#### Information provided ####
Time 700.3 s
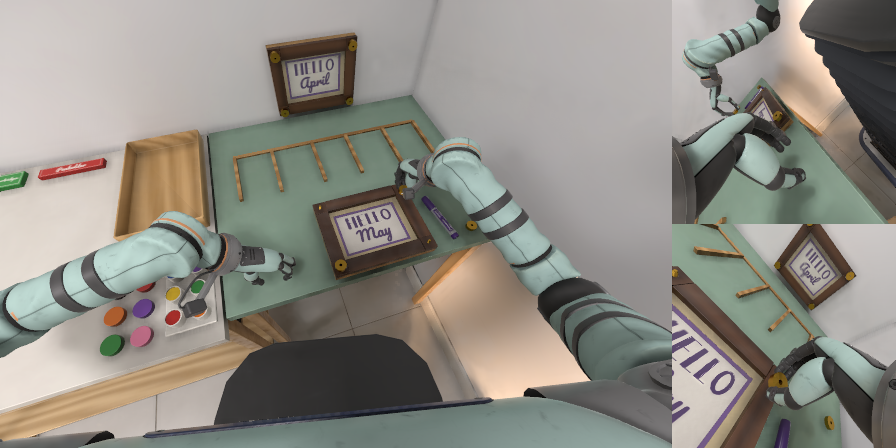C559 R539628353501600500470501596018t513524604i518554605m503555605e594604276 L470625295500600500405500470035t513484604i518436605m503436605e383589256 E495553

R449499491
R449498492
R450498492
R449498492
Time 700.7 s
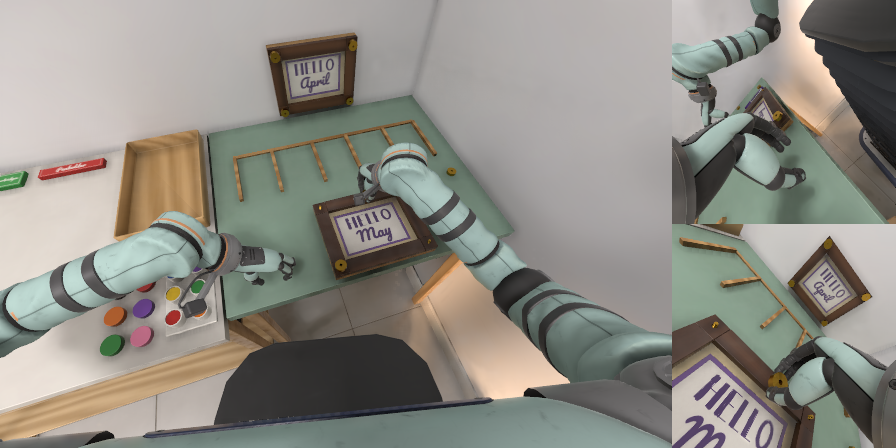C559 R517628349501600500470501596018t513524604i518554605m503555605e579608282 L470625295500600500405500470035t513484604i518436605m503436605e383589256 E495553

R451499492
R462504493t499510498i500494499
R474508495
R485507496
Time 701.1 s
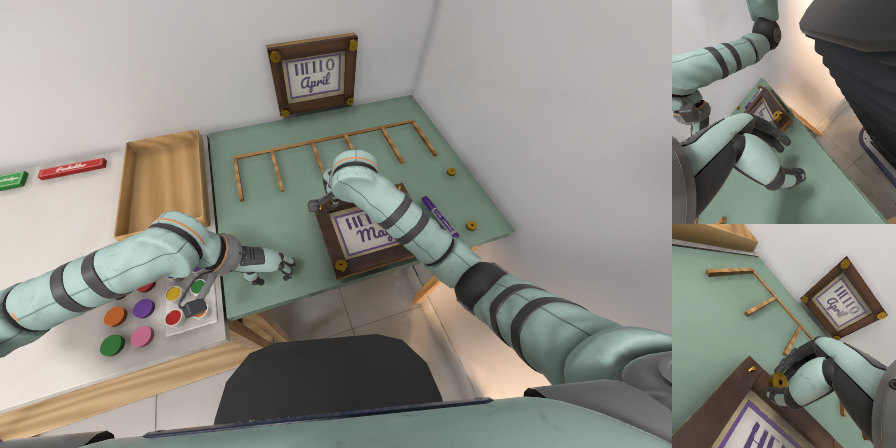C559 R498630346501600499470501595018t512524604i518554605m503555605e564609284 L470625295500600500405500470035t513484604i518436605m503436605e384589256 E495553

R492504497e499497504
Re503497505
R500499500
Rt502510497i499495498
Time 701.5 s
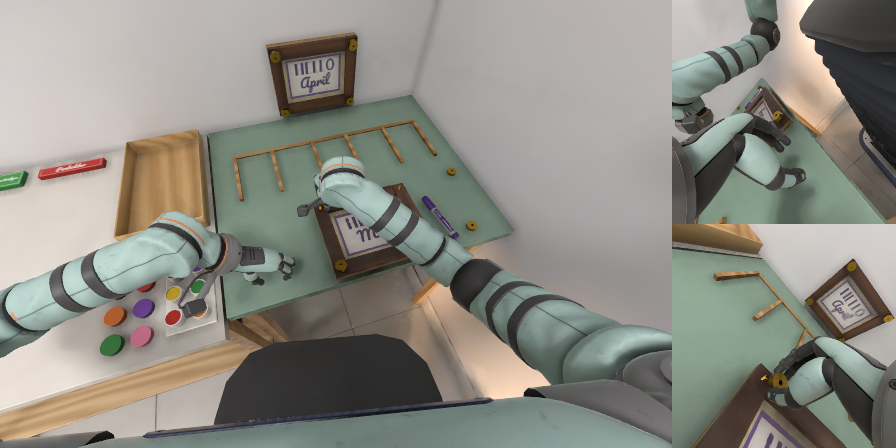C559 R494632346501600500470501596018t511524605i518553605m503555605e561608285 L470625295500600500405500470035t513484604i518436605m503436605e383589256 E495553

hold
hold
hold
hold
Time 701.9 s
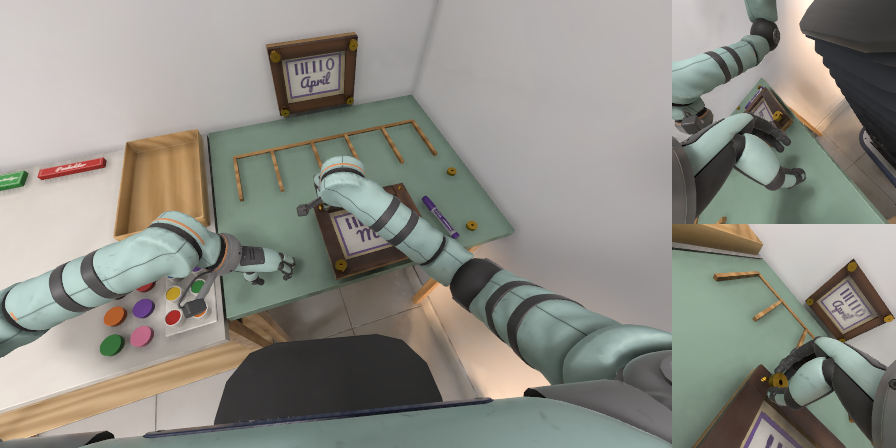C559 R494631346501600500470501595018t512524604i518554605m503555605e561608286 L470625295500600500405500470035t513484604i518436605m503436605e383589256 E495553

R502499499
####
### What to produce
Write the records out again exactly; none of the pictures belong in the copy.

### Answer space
Time 700.3 s
C559 R539628353501600500470501596018t513524604i518554605m503555605e594604276 L470625295500600500405500470035t513484604i518436605m503436605e383589256 E495553

R449499491
R449498492
R450498492
R449498492
Time 700.7 s
C559 R517628349501600500470501596018t513524604i518554605m503555605e579608282 L470625295500600500405500470035t513484604i518436605m503436605e383589256 E495553

R451499492
R462504493t499510498i500494499
R474508495
R485507496
Time 701.1 s
C559 R498630346501600499470501595018t512524604i518554605m503555605e564609284 L470625295500600500405500470035t513484604i518436605m503436605e384589256 E495553

R492504497e499497504
Re503497505
R500499500
Rt502510497i499495498
Time 701.5 s
C559 R494632346501600500470501596018t511524605i518553605m503555605e561608285 L470625295500600500405500470035t513484604i518436605m503436605e383589256 E495553

hold
hold
hold
hold
Time 701.9 s
C559 R494631346501600500470501595018t512524604i518554605m503555605e561608286 L470625295500600500405500470035t513484604i518436605m503436605e383589256 E495553

R502499499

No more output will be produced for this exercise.